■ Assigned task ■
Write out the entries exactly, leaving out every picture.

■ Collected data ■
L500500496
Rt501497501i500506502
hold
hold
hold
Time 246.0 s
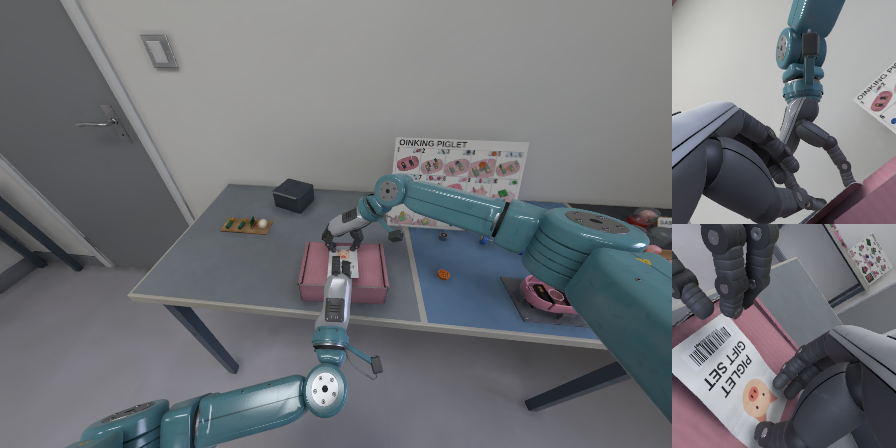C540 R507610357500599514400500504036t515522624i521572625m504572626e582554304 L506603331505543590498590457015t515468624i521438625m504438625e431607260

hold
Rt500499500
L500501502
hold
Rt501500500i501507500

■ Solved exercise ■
L500500496
Rt501497501i500506502
hold
hold
hold
Time 246.0 s
C540 R507610357500599514400500504036t515522624i521572625m504572626e582554304 L506603331505543590498590457015t515468624i521438625m504438625e431607260

hold
Rt500499500
L500501502
hold
Rt501500500i501507500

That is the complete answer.